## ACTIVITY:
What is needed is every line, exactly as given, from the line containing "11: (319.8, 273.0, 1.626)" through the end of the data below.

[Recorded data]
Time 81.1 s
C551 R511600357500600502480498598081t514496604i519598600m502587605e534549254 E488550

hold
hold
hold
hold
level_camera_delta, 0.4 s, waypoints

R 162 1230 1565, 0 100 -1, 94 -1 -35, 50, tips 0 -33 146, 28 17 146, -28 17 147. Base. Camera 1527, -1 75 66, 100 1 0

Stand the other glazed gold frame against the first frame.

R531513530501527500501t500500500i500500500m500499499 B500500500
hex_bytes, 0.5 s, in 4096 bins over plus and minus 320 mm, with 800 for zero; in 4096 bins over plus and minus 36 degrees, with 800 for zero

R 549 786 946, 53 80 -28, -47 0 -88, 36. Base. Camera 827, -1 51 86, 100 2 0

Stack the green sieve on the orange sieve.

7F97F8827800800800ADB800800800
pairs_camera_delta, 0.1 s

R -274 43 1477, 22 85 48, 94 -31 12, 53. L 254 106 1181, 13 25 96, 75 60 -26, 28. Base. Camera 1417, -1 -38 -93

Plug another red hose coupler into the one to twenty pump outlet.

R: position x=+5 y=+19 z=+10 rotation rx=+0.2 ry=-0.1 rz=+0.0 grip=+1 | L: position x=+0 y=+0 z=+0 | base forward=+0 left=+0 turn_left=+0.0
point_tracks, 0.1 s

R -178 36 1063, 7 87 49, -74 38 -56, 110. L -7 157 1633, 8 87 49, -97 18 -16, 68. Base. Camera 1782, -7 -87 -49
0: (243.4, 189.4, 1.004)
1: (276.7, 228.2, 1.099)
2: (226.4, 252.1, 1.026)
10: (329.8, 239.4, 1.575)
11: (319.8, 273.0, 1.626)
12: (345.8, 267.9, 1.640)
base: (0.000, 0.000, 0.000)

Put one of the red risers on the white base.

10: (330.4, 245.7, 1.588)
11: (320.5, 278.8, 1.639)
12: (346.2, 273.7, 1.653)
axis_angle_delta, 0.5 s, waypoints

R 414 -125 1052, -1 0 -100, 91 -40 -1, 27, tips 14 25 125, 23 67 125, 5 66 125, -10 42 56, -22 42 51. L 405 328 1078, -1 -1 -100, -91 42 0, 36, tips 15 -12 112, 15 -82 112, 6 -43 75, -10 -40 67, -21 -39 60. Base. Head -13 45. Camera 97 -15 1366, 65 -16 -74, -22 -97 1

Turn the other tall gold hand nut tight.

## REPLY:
11: (319.8, 273.0, 1.626)
12: (345.8, 267.9, 1.640)
base: (0.000, 0.000, 0.000)

Put one of the red risers on the white base.

10: (330.4, 245.7, 1.588)
11: (320.5, 278.8, 1.639)
12: (346.2, 273.7, 1.653)
axis_angle_delta, 0.5 s, waypoints

R 414 -125 1052, -1 0 -100, 91 -40 -1, 27, tips 14 25 125, 23 67 125, 5 66 125, -10 42 56, -22 42 51. L 405 328 1078, -1 -1 -100, -91 42 0, 36, tips 15 -12 112, 15 -82 112, 6 -43 75, -10 -40 67, -21 -39 60. Base. Head -13 45. Camera 97 -15 1366, 65 -16 -74, -22 -97 1

Turn the other tall gold hand nut tight.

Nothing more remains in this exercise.